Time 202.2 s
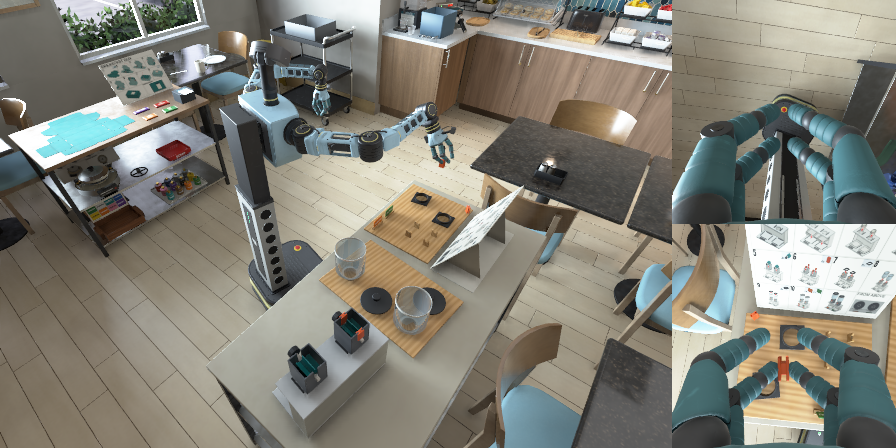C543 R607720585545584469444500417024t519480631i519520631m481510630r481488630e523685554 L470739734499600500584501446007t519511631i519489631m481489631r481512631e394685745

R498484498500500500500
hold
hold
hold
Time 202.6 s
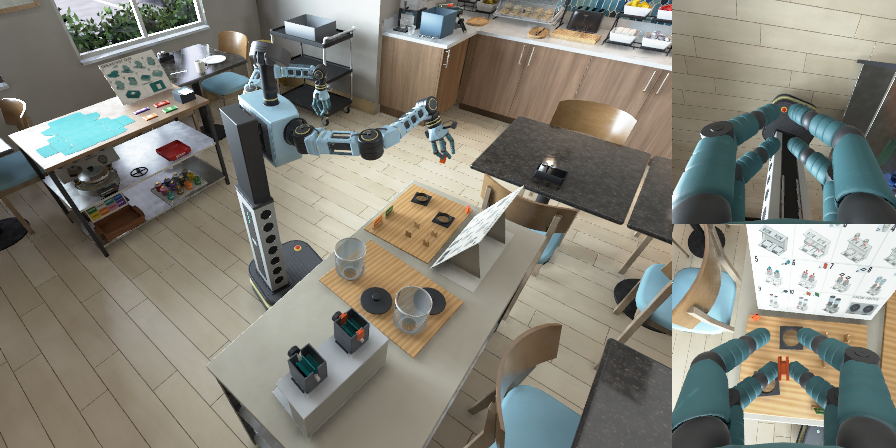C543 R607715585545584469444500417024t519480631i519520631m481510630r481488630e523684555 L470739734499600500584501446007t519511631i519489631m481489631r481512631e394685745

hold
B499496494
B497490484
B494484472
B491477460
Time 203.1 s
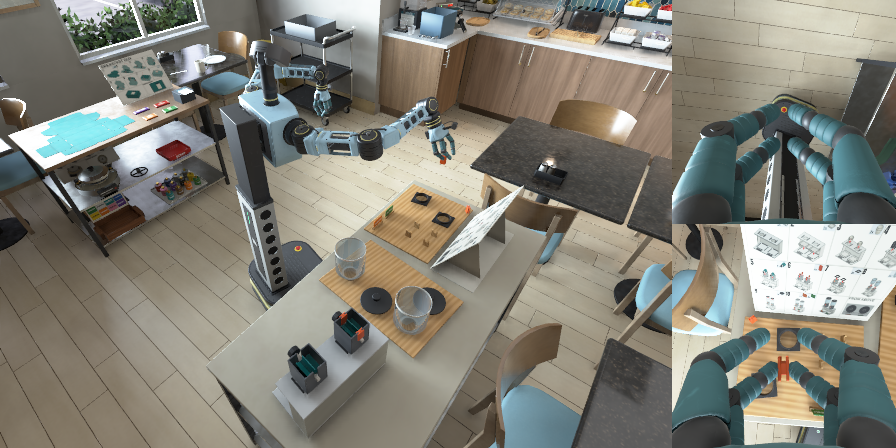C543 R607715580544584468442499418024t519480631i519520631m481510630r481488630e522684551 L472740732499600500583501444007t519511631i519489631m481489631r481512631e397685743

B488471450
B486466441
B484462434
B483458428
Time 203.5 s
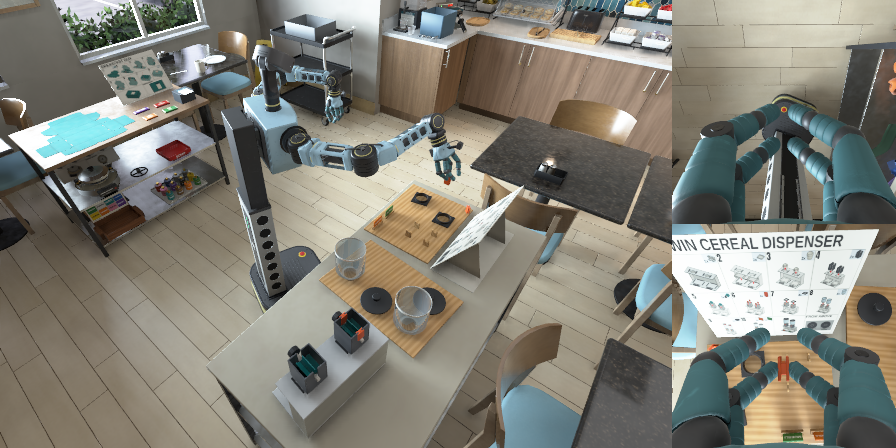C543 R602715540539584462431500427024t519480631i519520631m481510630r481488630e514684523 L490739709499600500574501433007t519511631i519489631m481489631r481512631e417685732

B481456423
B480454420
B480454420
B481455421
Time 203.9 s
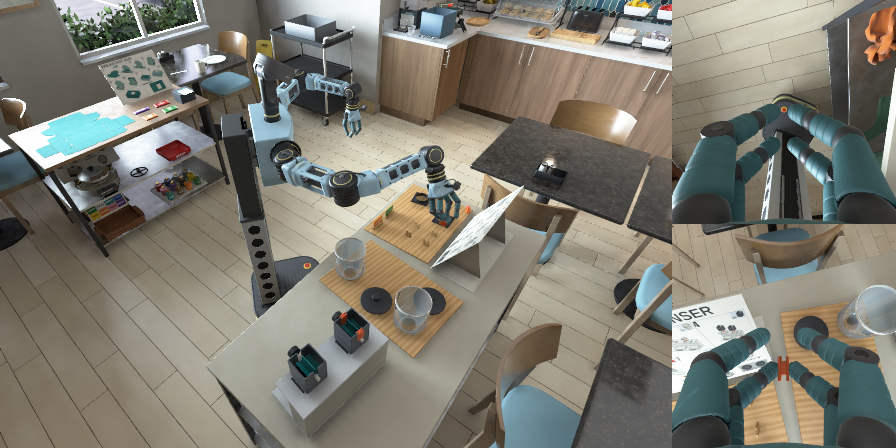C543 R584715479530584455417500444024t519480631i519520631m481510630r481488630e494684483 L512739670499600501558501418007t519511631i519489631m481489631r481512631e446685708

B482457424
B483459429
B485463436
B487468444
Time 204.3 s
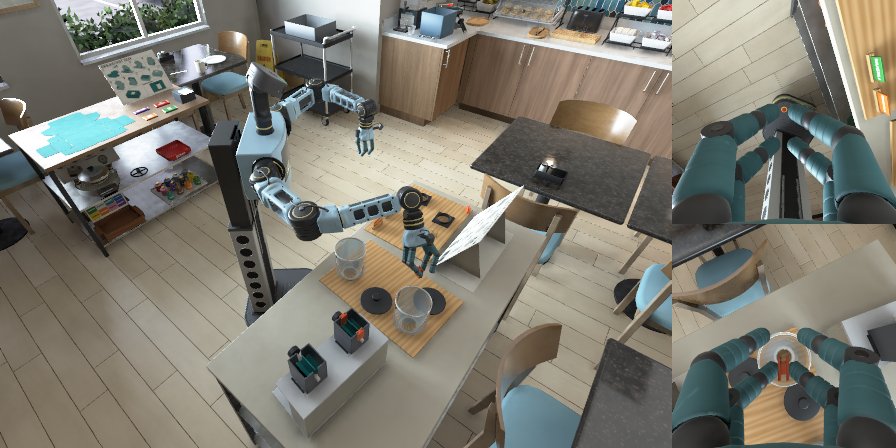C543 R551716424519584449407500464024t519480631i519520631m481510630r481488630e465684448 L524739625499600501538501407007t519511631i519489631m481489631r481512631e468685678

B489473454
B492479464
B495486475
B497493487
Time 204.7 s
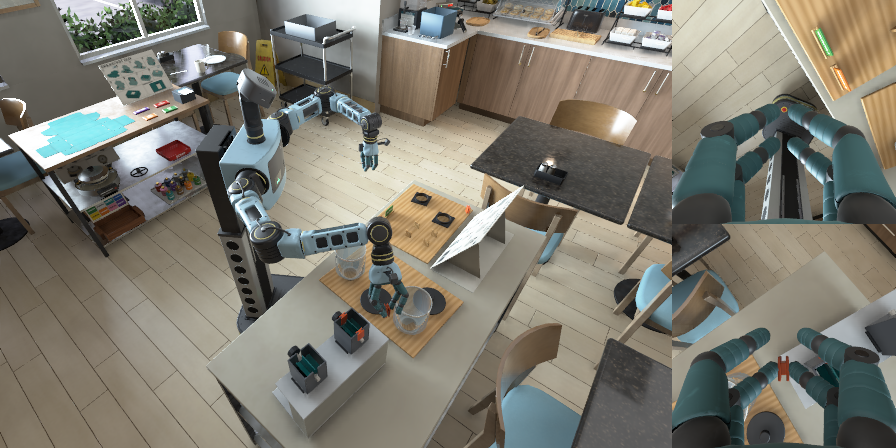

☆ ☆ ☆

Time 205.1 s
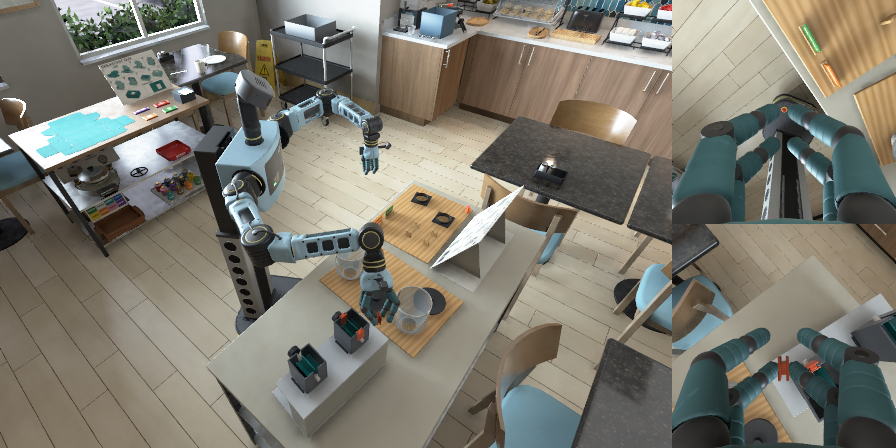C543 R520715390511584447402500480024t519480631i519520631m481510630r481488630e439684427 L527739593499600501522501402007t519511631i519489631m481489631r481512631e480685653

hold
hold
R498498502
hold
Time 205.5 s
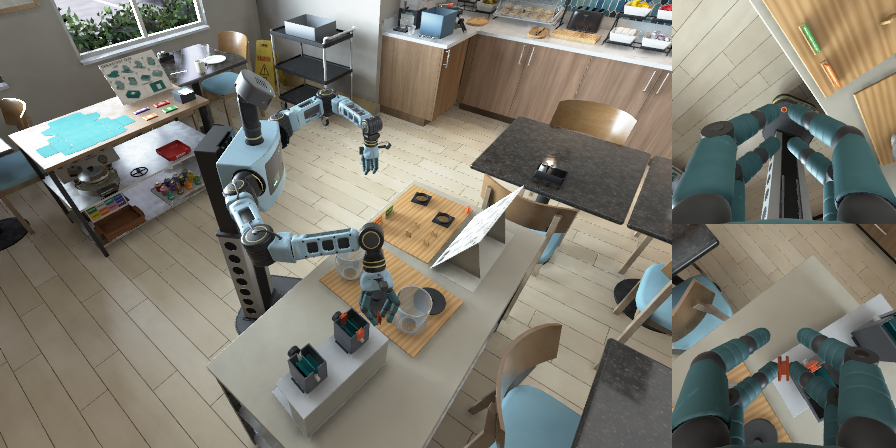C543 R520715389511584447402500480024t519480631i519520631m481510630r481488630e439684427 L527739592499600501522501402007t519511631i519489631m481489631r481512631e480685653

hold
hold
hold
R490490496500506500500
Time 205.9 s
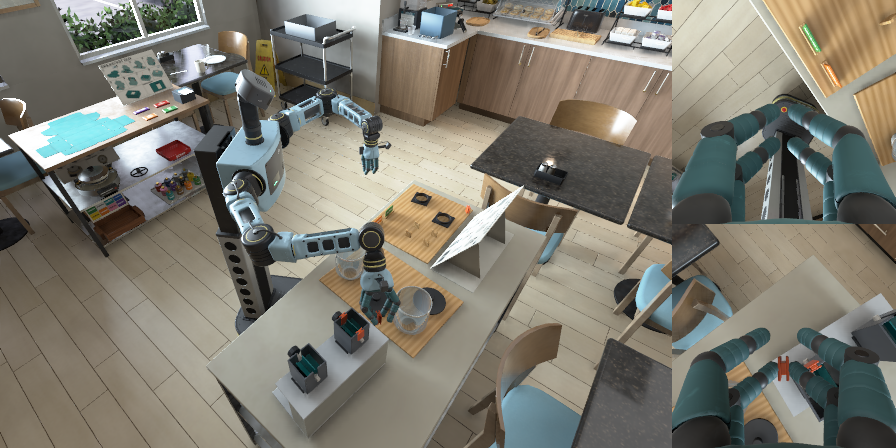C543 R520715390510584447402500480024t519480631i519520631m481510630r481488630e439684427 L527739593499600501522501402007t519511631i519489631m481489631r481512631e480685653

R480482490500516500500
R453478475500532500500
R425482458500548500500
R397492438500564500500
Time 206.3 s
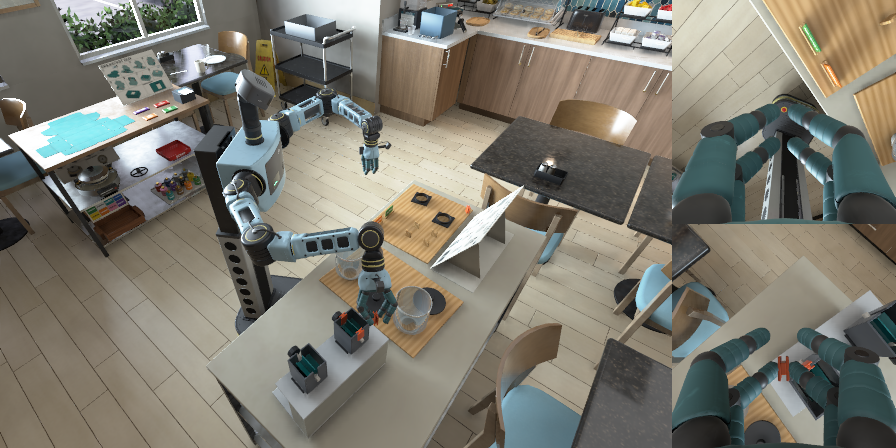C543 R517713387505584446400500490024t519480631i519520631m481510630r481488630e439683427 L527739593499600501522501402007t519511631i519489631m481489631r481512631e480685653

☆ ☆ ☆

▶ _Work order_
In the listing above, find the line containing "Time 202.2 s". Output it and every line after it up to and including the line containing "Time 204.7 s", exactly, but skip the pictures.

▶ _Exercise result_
Time 202.2 s
C543 R607720585545584469444500417024t519480631i519520631m481510630r481488630e523685554 L470739734499600500584501446007t519511631i519489631m481489631r481512631e394685745

R498484498500500500500
hold
hold
hold
Time 202.6 s
C543 R607715585545584469444500417024t519480631i519520631m481510630r481488630e523684555 L470739734499600500584501446007t519511631i519489631m481489631r481512631e394685745

hold
B499496494
B497490484
B494484472
B491477460
Time 203.1 s
C543 R607715580544584468442499418024t519480631i519520631m481510630r481488630e522684551 L472740732499600500583501444007t519511631i519489631m481489631r481512631e397685743

B488471450
B486466441
B484462434
B483458428
Time 203.5 s
C543 R602715540539584462431500427024t519480631i519520631m481510630r481488630e514684523 L490739709499600500574501433007t519511631i519489631m481489631r481512631e417685732

B481456423
B480454420
B480454420
B481455421
Time 203.9 s
C543 R584715479530584455417500444024t519480631i519520631m481510630r481488630e494684483 L512739670499600501558501418007t519511631i519489631m481489631r481512631e446685708

B482457424
B483459429
B485463436
B487468444
Time 204.3 s
C543 R551716424519584449407500464024t519480631i519520631m481510630r481488630e465684448 L524739625499600501538501407007t519511631i519489631m481489631r481512631e468685678

B489473454
B492479464
B495486475
B497493487
Time 204.7 s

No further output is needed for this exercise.